The challenge of long-run marginal insights

Long-run marginal emissions are not a topic that WattTime has previously weighed in on, as it’s different from our primary expertise in one key way. At WattTime, everything we do is rooted in scientifically validated, empirical, data-driven approaches that can be easily verified. We spent a lot of time comparing the predictions of different models to what actually happened in the real world, and rejecting models that failed to correctly predict real-world behavior.

We’ve had good success doing that for short-run marginal emissions. But for long-term models, that’s hard to do. How do you verify the accuracy of a model that makes predictions about 20 years in the future… without waiting 20 years to find out if you were right?
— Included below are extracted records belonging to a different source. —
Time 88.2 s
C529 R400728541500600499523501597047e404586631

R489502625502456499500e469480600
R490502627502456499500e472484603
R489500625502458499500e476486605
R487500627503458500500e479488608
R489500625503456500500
That’s why in the past we have stayed out of debates about long-run marginal emissions rates, and left it to others who were more comfortable making estimates that are harder to verify.

But just because something is hard to measure doesn’t mean it’s not important. Long run effects may be significant, they may be systematically different from short-run marginal emissions, and we applaud those arguing that it’s smart to consider long-run effects as well as short-run effects when trying to make decisions about how to best reduce emissions. 

The importance (and opportunity) of long-run marginal insights

Given the growing willingness of companies and governments to actually make different decisions based on what experts like us say would be most impactful, we think this topic is becoming more important than ever. So, we’re starting to explore the existing and emerging research in this area from many different experts, and try to ascertain what we as a society can know with confidence about long-run effects.

Examples of projects we’re looking into are: seeing whether models can at least predict changes 5 years out successfully; whether models can predict structural change that happens quickly, but then lasts a long time; or gauging whether models applied to data from 20 years ago can reasonably predict successfully what’s going on today (without “cheating” and being fed the answer indirectly). 

Our hypothesis going in is that long-run models will rarely predict the future exactly, but often may give clear, robust directional evidence that certain decisions are almost certainly more impactful than others. But that’s a hypothesis; we’ll know more once we actually study the evidence. 

This is a new area of research for us and we’re very conscious we don’t have all the answers. We also don’t want to reinvent the wheel if others have already solved some aspects of this problem. If you’re looking at these topics too, we would be thrilled to collaborate with you. We’re looking forward to collaborating with other researchers in this area!